Со слегка кривой усмешкой Хелен ответила:

— Я изредка подрабатывала в универмаге манекенщицей… Дорогая, я тебе не соперница, не смотри так испуганно. Для Сэнди я старовата. И ты ведь не можешь действительно верить, что у него могут быть серьезные намерения относительно девушки христианского вероисповедания, не так ли? — Она взглянула на Марджори с добродушным вопрошающим одобрением. — Уверена, что у тебя все будет хорошо.

Марджори, вспыхнув как маков цвет, чувствуя дрожь во всем теле, пробормотала:

— Мой Бог, я его едва знаю…

— Ну, конечно, дорогая, — кивнула Хелен, и обе рассмеялись. Марджори заметила, как девушки, прогуливавшиеся неподалеку, с восхищением разглядывали второкурсницу, которая, хохоча, гуляла рука об руку с самой Хелен Йохансен.

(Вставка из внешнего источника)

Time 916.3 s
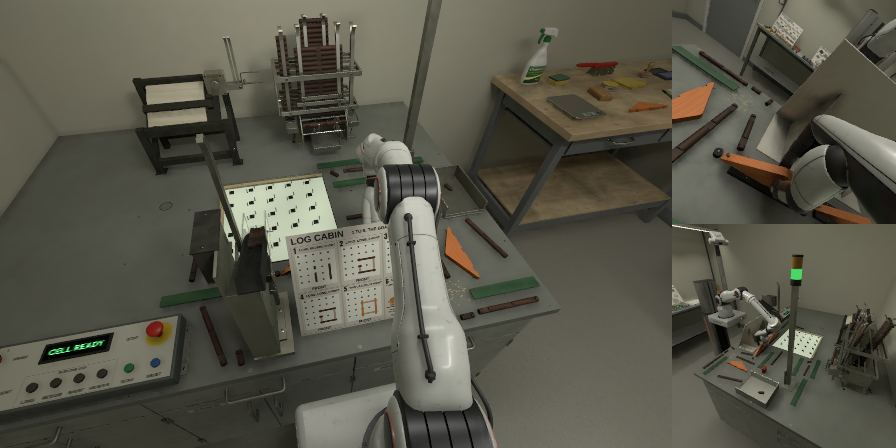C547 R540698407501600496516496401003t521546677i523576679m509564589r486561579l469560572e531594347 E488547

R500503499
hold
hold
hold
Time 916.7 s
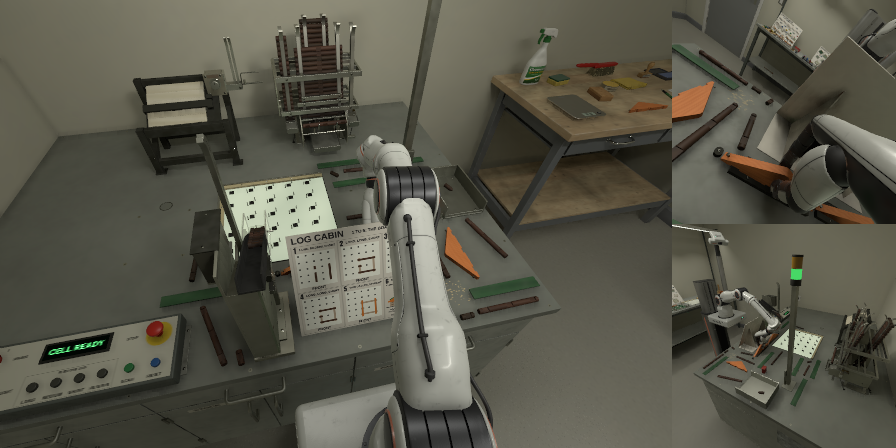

Марджори восприняла уколы ревности, которые она почувствовала к Хелен, как знак того, что она все-таки влюблена именно в Сэнди.

6. Маша Зеленко

Она сыграла в пробных сценах «Микадо» и, к своему искреннему изумлению, была без помех принята на заглавную роль.

С того самого дня, как начались репетиции, все остальное в мире потеряло для нее всякий смысл. Она сидела на уроках с остальными девушками, небрежно накрашенными, одетыми в юбки и свитера, и что-то, как обычно, царапала в тетради, но это было своего рода рефлекторное движение, полностью минующее сознание. В конце долгих часов она не смогла бы ответить, о чем вещал преподаватель — о насекомых или об Анатоле Франсе. Иногда ручка ее притормаживала свой бег и останавливалась; глаза обращались к мутному окну, за которым осенний ветер швырял пригоршни дождя; к отраженным в стекле желтым огням, которые, казалось, каким-то чудом висели в воздухе над багрянцем улицы; в воображении ее звучала музыка из спектакля, и Марджори начинала мысленно проигрывать свою роль, добавляя в нее все новые комические оттенки. Время репетиций после занятий было для нее праздничной вечеринкой по поводу дня рождения, который наступал каждый день. Одним словом, она жила сценой.

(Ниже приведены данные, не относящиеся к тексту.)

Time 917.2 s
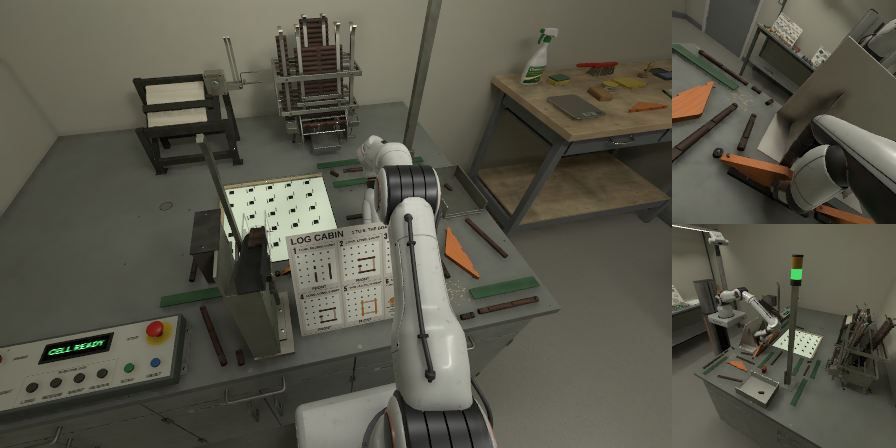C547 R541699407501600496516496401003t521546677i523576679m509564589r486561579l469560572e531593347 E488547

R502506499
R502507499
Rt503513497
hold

Однажды вечером репетиция закончилась раньше, поскольку нужно было померить костюмы. Актрисы с хихиканьем и визгами по очереди поднимались на сцену, под яркий прожектор в самом центре, где с них снимали мерки под руководством толстой девушки с густой черной косой. Марджори давно уже интересовало, кто это такая. Она не раз видела эту девушку на репетициях. Та сидела в заднем ряду, выходила и заходила, когда хотела, а иногда даже шептала что-то директору спектакля, мисс Кимбл, которая всегда слушала ее очень внимательно. Мисс Кимбл в юности пела в хоре общества имени самого Шуберта, поэтому, хотя сейчас она и была всего-навсего робкой старой девой в твидовых брюках с пузырями на коленях, дающей уроки музыки в Хантере, Марджори все равно склонна была уважать любого, кого уважала мисс Кимбл.

Когда мисс Кимбл объявила: «Следующая, пожалуйста, Микадо!» — Марджори поднялась по ступенькам на сцену к этой крупной девушке, со смешанным чувством любопытства и стеснительности.

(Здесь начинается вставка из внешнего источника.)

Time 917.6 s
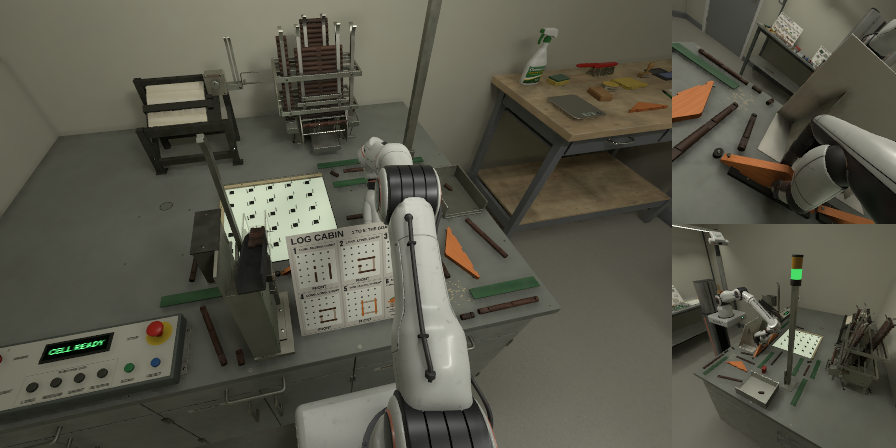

— Ага, вот и сама звезда! — Голос девушки звучал сипло и как-то по-взрослому. На ней была широкая юбка, блузка из грубого коричневого полотна с безвкусной вышивкой и широченный пояс искусственной кожи, украшенный медными заклепками. Она сказала своей помощнице, тщедушной девице с портновской лентой в руках: — Только грудь и бедра. Для нее костюм придется брать напрокат от Боукса.